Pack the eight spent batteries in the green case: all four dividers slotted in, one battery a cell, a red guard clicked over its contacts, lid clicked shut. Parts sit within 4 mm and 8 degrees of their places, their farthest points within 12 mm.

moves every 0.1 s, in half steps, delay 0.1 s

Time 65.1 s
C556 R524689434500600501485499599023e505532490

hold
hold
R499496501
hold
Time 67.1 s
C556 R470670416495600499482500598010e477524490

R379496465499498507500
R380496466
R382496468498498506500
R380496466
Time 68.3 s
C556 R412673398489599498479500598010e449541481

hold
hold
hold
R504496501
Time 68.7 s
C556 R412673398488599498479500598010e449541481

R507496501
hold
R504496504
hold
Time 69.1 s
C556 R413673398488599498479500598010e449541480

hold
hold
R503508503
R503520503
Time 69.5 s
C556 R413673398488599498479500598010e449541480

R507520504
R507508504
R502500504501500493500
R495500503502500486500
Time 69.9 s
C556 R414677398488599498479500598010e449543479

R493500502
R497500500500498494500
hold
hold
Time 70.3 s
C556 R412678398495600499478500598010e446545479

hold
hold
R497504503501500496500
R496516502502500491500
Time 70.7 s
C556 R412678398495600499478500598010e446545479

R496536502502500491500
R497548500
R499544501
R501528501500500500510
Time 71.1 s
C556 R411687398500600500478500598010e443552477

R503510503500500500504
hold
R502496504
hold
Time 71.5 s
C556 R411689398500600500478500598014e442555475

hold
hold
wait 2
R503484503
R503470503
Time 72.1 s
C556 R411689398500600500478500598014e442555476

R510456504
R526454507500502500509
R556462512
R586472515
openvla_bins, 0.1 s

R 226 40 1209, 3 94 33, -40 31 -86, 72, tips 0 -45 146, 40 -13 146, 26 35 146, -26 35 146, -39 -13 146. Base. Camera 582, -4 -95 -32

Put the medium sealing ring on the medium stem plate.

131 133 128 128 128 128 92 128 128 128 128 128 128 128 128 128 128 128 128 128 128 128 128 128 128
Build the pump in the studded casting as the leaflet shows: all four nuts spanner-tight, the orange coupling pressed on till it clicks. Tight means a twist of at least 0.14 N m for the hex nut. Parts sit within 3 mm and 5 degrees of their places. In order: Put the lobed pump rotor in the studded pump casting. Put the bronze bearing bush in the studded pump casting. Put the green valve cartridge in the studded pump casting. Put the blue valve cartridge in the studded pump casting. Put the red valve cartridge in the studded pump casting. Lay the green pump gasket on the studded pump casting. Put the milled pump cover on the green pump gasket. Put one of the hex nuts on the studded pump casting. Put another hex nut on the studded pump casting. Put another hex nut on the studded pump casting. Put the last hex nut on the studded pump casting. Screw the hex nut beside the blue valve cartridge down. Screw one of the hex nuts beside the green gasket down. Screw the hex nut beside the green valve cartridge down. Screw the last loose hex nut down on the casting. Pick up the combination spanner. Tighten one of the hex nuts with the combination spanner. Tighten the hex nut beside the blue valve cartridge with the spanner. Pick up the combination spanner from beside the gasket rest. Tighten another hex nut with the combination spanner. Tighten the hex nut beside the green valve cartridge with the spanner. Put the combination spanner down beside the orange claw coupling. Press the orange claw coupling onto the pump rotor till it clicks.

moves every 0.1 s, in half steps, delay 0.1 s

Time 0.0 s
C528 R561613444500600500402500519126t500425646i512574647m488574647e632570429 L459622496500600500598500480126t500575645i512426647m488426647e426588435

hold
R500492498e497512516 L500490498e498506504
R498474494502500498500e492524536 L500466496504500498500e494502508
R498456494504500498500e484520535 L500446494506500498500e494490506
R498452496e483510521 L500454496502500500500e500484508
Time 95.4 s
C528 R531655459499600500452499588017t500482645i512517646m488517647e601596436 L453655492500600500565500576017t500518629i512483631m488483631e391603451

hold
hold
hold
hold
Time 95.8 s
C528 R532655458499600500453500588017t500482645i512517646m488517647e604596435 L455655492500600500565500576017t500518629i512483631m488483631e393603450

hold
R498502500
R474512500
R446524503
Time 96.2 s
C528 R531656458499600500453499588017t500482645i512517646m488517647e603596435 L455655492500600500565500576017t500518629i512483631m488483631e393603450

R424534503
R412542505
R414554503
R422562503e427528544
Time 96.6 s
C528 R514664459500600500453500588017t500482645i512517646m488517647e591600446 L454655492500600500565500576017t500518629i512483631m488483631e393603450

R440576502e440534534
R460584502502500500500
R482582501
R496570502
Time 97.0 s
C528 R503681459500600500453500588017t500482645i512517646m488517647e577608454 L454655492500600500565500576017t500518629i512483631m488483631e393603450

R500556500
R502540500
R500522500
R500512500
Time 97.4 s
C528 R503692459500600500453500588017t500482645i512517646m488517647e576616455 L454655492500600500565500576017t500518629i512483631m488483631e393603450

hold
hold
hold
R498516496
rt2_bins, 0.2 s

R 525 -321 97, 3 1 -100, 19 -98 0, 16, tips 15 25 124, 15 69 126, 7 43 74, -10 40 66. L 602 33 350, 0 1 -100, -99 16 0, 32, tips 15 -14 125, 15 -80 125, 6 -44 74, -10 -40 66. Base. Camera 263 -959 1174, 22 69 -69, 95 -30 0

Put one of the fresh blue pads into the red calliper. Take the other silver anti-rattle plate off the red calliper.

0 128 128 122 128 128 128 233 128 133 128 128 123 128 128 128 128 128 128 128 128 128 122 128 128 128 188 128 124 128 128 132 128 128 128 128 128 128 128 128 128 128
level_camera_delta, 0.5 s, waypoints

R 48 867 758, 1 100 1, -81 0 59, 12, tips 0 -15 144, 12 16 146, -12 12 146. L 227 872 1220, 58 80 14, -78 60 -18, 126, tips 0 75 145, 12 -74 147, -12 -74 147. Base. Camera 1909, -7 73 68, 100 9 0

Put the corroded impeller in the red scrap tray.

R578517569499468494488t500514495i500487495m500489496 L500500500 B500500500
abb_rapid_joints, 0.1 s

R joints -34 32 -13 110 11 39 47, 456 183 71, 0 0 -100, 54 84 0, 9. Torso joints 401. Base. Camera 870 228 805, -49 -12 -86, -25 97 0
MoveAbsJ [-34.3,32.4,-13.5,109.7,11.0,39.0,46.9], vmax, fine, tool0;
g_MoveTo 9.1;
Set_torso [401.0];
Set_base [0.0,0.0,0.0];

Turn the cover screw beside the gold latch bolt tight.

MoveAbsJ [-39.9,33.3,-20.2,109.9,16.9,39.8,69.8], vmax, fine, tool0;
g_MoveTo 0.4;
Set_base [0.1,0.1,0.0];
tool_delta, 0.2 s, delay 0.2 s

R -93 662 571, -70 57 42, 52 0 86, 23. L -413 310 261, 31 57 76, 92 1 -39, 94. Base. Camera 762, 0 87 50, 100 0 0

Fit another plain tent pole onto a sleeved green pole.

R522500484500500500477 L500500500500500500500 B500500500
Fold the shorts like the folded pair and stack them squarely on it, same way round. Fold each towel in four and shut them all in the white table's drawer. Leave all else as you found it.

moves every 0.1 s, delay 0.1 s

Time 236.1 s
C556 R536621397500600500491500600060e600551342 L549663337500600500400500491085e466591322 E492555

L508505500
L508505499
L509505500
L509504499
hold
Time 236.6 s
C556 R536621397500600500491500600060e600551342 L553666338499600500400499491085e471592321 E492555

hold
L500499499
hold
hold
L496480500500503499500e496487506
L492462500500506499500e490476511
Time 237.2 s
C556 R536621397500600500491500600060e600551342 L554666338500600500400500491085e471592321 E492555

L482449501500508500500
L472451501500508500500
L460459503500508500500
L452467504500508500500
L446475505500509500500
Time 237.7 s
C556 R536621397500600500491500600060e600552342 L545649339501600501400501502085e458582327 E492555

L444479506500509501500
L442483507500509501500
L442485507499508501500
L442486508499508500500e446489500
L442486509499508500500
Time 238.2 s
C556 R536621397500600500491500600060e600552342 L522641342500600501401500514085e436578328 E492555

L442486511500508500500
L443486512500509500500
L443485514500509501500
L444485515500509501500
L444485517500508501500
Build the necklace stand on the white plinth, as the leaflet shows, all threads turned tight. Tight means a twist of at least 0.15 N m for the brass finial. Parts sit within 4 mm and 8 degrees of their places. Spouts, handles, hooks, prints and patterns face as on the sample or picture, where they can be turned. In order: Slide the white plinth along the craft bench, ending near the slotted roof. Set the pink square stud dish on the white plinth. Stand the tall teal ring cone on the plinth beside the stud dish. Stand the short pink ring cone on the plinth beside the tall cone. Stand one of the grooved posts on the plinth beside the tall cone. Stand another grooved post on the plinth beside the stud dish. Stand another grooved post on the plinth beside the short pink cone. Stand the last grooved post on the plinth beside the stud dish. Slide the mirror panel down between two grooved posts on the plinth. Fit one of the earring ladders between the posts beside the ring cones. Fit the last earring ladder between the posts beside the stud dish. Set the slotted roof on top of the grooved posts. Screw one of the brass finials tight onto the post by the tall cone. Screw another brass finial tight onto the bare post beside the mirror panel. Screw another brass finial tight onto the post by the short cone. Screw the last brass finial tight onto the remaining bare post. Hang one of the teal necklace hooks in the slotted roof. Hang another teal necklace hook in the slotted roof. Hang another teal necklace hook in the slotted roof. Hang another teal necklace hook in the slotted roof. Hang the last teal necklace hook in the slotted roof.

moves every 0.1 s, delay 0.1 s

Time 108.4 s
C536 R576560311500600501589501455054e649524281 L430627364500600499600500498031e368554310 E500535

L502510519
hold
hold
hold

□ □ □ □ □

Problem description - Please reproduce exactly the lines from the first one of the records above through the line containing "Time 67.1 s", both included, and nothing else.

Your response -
Pack the eight spent batteries in the green case: all four dividers slotted in, one battery a cell, a red guard clicked over its contacts, lid clicked shut. Parts sit within 4 mm and 8 degrees of their places, their farthest points within 12 mm.

moves every 0.1 s, in half steps, delay 0.1 s

Time 65.1 s
C556 R524689434500600501485499599023e505532490

hold
hold
R499496501
hold
Time 67.1 s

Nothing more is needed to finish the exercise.